The Bucharest North (Gara de Nord) train station is your ticket to a string of Central Romanian mountain towns. If you want to go skiing in Sinaia, hit the trails in Predeal, explore the Transilvanian citadel of Brașov, or, in this case, visit the Sphinx above Bușteni, then pretty much every stop along this northbound railway will be of value.

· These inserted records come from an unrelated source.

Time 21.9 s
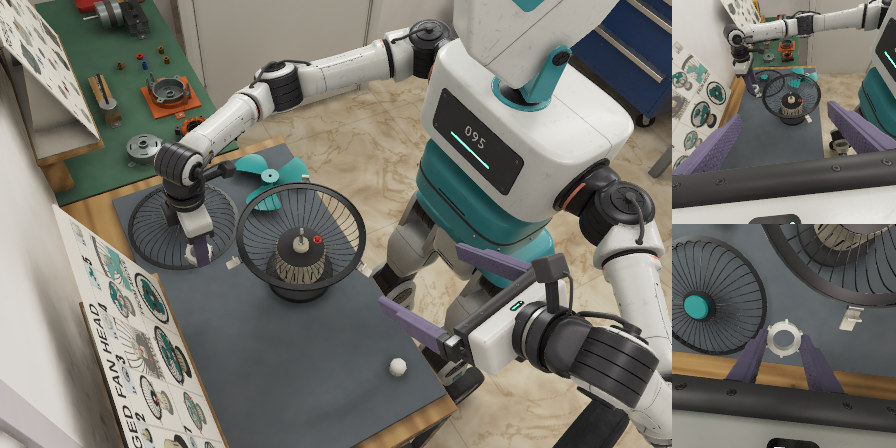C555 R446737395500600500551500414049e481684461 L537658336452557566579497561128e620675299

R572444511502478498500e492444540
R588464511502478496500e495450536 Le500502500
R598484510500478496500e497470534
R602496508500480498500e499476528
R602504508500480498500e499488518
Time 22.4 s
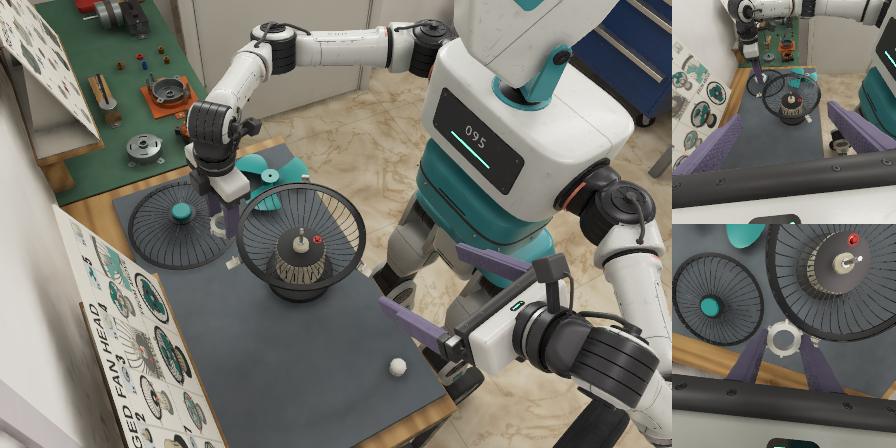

Since both national and private trains operate in Romania, buying a ticket can be a bit confusing. English is spoken only sporadically, and if so, through those muffled ticketbooth speakers. You might wait in a ten-deep line only to be pointed toward the private window when your turn arrives. With that second queue concluded, you could again be denied if the next train is another private company, one that only sells tickets on board. To cut through all of this, and to better serve spontaneity, I have taken to simply scanning the departures board for a pertinent train (anything destined for Brașov will stop in Bușteni) and waiting for the attendant to come by a few stops down the line (cash and card are both accepted).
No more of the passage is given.